Supporting Information Figures:
Figure S1: Regression of extracted DNA against proportion of SNPs in the contig dataset for formalin-fixed samples.
Figure S2: Percentage of heterozygous differences between replicate pairs for the probe (A) and contig (B) datasets. The percentage reflects the percentage of heterozygous calls in the first named replicate type for a given comparison (e.g., percentage for S-P comparison is the percentage of discordant SNP calls for which the supernatant was heterozygous and the pellet was homozygous). The neutral expectation would be close to an even 50/50 split. Abbreviations are S = supernatant, P = pellet, F = formalin-fixed, R = RADseq.
Figure S3: A) Nucleotide diversity estimates from 298 SNPs present in> 95% of individuals from the contig dataset. B) Estimates of nucleotide diversity by replicate type for the probe dataset based on 2337 SNPs. Mean estimates of nucleotide diversity were significantly different for all comparisons
Figure S4: Percent of non-missing sites with heterozygous SNP calls for each replicate type for probe (A) and contig (B) datasets. Heterozygosity is reduced in the formalin-fixed replicates (but not significantly) compared with supernatant and pellet replicates. RADseq samples are significantly more homozygous. Note that the probe dataset has higher levels of heterozygosity in the capture-based replicates.
Figure S5: Summary of capture success by sample replicate for the probe dataset. A) Regression of extracted DNA (log scale) and number of SNPs in final matrix. B) Regression of extracted DNA and percent exogenous sequence for formalin-fixed samples, showing that samples above ~200 ng had high levels of endogenous sequence. C) Mean coverage by replicate, RADseq replicates had significantly higher coverage than the capture-based replicates. D) Percentages of reads that mapped to target sequences by replicate, formalin-fixed replicates were significantly different from all other replicates.

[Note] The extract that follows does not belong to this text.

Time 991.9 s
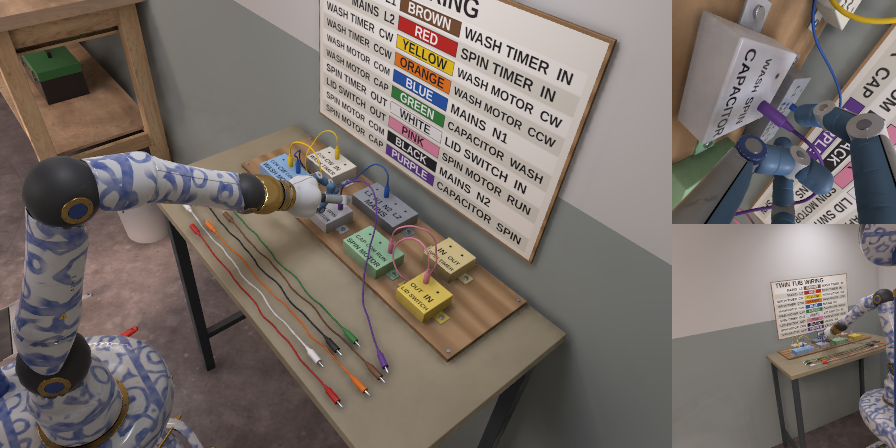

Figure S6: Maximum likelihood phylogeny with the highest log-likelihood for 2337 unlinked concatenated SNPs from the probe dataset estimated in IQ-TREE with 100 rapid bootstrap replicates. Gray circles represent nodes with >70% bootstrap support. Tip shapes represent replicate-type and are colored by geography (blue = Virginia, red = Ohio). Bars to the right of the phylogeny show the proportion of SNPs for each sample. All capture samples cluster by replicate, except USNM 525251, which had high levels of missing data. Within geographic clade, all RADseq samples cluster together, except USNM 525139. This differs from the contig dataset show in Fig. 4. Replicates that do not cluster where expected are shown in bold.

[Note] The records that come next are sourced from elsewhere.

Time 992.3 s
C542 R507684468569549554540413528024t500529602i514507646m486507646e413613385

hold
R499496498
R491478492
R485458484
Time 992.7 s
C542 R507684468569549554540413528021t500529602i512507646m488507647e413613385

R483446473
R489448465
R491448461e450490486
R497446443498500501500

Figure S7: Principle component analysis (PCA) for the probe dataset. Data points are colored by geography (blue = Virginia, red = Ohio), shapes correspond to replicate-type, and size corresponds to data missingness, with larger shapes missing more data. A) PCA of 33 samples and 2337 SNPs. Samples cluster by missing data and replicate type along PC1, and by geography along PC2. B) PCA of 27 samples with >70% of SNPs. Even with low levels of missing data, differences in clustering between RADseq and capture-based replicates persist.
Figure S8: Principle component analysis (PCA) of 713 SNPs and 25 samples from the contig dataset excluding RADseq replicates and pruned of SNPs missing from >10% of individuals. Samples cluster by geography on PC1 and by amounts of missing data along PC2, with formalin-fixed samples exhibiting the highest levels of missing data separated from the rest.